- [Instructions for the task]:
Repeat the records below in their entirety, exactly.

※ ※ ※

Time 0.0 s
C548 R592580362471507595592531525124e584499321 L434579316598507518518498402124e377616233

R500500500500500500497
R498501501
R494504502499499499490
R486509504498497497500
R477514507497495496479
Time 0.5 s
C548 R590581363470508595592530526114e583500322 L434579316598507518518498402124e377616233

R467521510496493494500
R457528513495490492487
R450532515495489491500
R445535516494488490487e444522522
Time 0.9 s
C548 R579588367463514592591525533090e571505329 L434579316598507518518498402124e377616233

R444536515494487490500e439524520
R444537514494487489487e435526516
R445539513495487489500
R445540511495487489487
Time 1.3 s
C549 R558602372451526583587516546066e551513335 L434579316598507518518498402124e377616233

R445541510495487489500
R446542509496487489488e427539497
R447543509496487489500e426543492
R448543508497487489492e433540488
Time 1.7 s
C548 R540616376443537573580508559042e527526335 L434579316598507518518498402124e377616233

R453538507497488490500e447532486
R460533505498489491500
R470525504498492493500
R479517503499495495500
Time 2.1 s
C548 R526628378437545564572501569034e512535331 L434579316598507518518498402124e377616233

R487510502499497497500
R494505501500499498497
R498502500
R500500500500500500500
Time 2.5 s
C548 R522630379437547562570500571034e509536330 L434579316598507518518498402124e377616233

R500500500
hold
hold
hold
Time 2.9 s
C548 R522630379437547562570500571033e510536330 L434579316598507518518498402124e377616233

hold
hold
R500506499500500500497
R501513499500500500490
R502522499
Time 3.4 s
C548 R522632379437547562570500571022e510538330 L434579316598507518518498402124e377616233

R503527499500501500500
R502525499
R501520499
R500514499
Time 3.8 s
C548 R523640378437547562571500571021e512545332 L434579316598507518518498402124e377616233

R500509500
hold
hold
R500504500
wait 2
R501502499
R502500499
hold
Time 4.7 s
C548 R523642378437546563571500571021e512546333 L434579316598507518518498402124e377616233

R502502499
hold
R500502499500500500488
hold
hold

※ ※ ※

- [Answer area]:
Time 0.0 s
C548 R592580362471507595592531525124e584499321 L434579316598507518518498402124e377616233

R500500500500500500497
R498501501
R494504502499499499490
R486509504498497497500
R477514507497495496479
Time 0.5 s
C548 R590581363470508595592530526114e583500322 L434579316598507518518498402124e377616233

R467521510496493494500
R457528513495490492487
R450532515495489491500
R445535516494488490487e444522522
Time 0.9 s
C548 R579588367463514592591525533090e571505329 L434579316598507518518498402124e377616233

R444536515494487490500e439524520
R444537514494487489487e435526516
R445539513495487489500
R445540511495487489487
Time 1.3 s
C549 R558602372451526583587516546066e551513335 L434579316598507518518498402124e377616233

R445541510495487489500
R446542509496487489488e427539497
R447543509496487489500e426543492
R448543508497487489492e433540488
Time 1.7 s
C548 R540616376443537573580508559042e527526335 L434579316598507518518498402124e377616233

R453538507497488490500e447532486
R460533505498489491500
R470525504498492493500
R479517503499495495500
Time 2.1 s
C548 R526628378437545564572501569034e512535331 L434579316598507518518498402124e377616233

R487510502499497497500
R494505501500499498497
R498502500
R500500500500500500500
Time 2.5 s
C548 R522630379437547562570500571034e509536330 L434579316598507518518498402124e377616233

R500500500
hold
hold
hold
Time 2.9 s
C548 R522630379437547562570500571033e510536330 L434579316598507518518498402124e377616233

hold
hold
R500506499500500500497
R501513499500500500490
R502522499
Time 3.4 s
C548 R522632379437547562570500571022e510538330 L434579316598507518518498402124e377616233

R503527499500501500500
R502525499
R501520499
R500514499
Time 3.8 s
C548 R523640378437547562571500571021e512545332 L434579316598507518518498402124e377616233

R500509500
hold
hold
R500504500
wait 2
R501502499
R502500499
hold
Time 4.7 s
C548 R523642378437546563571500571021e512546333 L434579316598507518518498402124e377616233

R502502499
hold
R500502499500500500488
hold
hold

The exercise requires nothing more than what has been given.